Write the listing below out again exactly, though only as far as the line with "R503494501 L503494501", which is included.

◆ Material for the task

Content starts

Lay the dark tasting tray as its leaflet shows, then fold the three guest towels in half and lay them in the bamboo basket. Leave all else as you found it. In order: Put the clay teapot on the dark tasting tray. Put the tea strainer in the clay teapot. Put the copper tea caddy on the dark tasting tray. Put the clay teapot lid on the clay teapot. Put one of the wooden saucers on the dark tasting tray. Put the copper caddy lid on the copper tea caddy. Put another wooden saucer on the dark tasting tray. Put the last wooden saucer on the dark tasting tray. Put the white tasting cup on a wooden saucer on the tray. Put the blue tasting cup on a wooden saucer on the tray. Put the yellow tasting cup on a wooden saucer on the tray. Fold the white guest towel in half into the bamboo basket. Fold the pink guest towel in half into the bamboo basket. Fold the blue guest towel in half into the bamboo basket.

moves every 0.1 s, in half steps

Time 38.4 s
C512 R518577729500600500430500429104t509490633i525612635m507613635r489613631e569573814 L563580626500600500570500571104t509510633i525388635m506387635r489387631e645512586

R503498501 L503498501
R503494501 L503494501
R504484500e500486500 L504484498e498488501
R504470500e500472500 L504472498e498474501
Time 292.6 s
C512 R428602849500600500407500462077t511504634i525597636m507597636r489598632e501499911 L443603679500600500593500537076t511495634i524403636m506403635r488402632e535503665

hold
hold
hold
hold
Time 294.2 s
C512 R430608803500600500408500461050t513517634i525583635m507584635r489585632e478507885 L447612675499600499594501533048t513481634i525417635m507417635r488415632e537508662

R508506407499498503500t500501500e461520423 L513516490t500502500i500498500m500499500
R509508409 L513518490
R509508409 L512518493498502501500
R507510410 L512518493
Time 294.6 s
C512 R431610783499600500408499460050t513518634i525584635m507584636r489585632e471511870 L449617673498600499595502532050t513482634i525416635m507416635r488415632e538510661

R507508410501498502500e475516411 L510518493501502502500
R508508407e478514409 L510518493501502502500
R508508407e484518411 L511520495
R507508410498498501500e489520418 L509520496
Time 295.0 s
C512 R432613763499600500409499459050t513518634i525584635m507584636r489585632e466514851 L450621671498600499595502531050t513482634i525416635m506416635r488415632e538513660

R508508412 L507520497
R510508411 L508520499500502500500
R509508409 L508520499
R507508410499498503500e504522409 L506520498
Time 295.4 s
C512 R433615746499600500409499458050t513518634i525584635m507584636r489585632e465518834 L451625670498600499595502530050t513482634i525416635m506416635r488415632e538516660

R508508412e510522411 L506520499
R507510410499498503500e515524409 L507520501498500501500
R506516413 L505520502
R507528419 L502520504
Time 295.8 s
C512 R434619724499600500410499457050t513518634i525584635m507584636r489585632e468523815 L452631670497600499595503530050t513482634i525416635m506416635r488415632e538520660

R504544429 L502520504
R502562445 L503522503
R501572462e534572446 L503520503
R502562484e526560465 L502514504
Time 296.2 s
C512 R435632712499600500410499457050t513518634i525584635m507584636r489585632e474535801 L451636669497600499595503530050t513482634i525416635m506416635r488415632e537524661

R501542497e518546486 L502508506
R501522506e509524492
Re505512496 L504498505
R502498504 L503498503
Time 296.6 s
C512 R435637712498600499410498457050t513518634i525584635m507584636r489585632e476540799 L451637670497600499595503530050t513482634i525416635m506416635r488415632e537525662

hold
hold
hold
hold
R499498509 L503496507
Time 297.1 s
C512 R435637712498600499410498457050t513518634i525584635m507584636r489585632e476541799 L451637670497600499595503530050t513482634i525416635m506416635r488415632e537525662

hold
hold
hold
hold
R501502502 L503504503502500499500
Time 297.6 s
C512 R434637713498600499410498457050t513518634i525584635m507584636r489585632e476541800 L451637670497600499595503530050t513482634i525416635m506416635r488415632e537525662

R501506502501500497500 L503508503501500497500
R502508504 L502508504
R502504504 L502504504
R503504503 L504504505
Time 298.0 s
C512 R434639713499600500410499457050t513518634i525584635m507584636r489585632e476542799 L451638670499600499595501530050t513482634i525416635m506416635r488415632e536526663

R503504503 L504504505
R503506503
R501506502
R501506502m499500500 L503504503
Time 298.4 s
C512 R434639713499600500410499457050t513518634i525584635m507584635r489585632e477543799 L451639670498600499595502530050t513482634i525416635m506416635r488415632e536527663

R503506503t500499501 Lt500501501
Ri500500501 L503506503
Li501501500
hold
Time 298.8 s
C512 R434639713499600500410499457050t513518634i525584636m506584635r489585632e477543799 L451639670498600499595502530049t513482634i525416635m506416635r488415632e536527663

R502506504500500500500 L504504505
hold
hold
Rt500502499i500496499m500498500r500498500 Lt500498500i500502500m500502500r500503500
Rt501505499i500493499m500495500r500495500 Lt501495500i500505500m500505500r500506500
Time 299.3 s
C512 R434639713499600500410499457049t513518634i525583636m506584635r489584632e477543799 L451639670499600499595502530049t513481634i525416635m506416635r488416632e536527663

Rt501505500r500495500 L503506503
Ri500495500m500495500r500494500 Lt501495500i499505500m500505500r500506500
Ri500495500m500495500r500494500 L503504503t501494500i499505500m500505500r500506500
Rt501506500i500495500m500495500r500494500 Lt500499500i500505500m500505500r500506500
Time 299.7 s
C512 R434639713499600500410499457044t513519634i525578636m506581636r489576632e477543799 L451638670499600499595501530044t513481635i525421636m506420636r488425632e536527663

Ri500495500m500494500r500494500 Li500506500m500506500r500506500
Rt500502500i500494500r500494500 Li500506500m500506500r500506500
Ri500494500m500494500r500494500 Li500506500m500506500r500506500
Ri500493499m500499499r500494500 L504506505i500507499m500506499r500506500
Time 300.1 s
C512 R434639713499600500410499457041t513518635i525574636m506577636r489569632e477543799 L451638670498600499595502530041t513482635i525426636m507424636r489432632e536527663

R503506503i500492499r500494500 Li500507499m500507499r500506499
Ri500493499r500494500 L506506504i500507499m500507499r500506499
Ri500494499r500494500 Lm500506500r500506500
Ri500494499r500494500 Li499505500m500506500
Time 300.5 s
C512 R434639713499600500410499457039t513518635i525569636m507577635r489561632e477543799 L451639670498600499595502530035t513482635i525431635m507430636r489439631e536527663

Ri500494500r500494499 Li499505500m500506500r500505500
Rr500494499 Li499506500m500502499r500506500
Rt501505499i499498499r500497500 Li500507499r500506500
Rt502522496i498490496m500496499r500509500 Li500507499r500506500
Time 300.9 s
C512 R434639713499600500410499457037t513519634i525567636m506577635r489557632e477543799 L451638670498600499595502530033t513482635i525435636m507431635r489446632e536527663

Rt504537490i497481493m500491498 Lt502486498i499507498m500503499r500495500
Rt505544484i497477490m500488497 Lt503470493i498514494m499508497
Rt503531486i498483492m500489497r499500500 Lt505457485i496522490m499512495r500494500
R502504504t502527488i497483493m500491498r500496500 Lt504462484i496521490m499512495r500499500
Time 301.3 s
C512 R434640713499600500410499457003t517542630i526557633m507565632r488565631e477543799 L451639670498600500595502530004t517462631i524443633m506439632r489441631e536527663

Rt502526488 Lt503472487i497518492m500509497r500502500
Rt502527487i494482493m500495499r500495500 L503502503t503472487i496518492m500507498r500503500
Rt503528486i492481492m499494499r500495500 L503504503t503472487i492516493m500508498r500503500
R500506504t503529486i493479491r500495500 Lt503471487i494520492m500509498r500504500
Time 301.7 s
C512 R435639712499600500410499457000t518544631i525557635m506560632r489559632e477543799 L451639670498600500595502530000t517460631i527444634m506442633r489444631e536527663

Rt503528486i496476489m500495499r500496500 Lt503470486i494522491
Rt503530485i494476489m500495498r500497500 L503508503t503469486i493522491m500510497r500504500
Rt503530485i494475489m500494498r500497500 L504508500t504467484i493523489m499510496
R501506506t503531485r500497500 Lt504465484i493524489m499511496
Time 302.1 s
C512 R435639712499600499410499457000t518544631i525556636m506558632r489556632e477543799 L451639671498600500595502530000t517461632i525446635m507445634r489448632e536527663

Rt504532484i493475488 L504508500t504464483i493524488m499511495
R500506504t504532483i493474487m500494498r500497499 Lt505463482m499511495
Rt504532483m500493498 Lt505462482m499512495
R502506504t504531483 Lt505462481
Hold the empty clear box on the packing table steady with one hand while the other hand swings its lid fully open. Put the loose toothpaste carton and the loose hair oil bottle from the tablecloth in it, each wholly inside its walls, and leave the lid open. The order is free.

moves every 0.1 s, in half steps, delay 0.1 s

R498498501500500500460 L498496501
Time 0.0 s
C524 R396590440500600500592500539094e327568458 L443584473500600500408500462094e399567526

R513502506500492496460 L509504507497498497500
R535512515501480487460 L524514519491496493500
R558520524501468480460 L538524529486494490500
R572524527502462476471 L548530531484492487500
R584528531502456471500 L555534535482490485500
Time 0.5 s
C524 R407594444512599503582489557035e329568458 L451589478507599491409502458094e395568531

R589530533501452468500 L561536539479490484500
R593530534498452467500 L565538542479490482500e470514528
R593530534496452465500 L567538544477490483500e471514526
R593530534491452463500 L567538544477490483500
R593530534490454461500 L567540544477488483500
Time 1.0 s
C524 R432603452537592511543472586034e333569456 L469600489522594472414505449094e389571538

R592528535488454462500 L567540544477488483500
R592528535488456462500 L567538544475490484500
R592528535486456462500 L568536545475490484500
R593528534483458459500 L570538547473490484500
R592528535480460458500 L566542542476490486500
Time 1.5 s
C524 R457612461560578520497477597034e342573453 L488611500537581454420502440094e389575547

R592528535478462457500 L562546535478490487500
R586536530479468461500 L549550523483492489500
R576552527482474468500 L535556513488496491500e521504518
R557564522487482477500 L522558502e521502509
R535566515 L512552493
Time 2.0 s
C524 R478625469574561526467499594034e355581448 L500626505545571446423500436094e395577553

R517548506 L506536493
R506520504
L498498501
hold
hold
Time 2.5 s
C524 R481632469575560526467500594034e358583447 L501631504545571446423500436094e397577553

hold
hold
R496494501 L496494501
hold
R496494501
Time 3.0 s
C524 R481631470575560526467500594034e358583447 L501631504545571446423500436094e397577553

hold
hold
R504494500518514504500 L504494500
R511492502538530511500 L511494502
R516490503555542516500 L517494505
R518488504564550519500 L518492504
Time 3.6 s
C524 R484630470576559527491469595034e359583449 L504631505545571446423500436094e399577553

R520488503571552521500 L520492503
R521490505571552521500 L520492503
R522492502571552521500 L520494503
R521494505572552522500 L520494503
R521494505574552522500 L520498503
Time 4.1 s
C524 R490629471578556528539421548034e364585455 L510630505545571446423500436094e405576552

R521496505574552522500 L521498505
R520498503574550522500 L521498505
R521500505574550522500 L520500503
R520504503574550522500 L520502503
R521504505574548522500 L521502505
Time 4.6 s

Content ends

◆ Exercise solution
Lay the dark tasting tray as its leaflet shows, then fold the three guest towels in half and lay them in the bamboo basket. Leave all else as you found it. In order: Put the clay teapot on the dark tasting tray. Put the tea strainer in the clay teapot. Put the copper tea caddy on the dark tasting tray. Put the clay teapot lid on the clay teapot. Put one of the wooden saucers on the dark tasting tray. Put the copper caddy lid on the copper tea caddy. Put another wooden saucer on the dark tasting tray. Put the last wooden saucer on the dark tasting tray. Put the white tasting cup on a wooden saucer on the tray. Put the blue tasting cup on a wooden saucer on the tray. Put the yellow tasting cup on a wooden saucer on the tray. Fold the white guest towel in half into the bamboo basket. Fold the pink guest towel in half into the bamboo basket. Fold the blue guest towel in half into the bamboo basket.

moves every 0.1 s, in half steps

Time 38.4 s
C512 R518577729500600500430500429104t509490633i525612635m507613635r489613631e569573814 L563580626500600500570500571104t509510633i525388635m506387635r489387631e645512586

R503498501 L503498501
R503494501 L503494501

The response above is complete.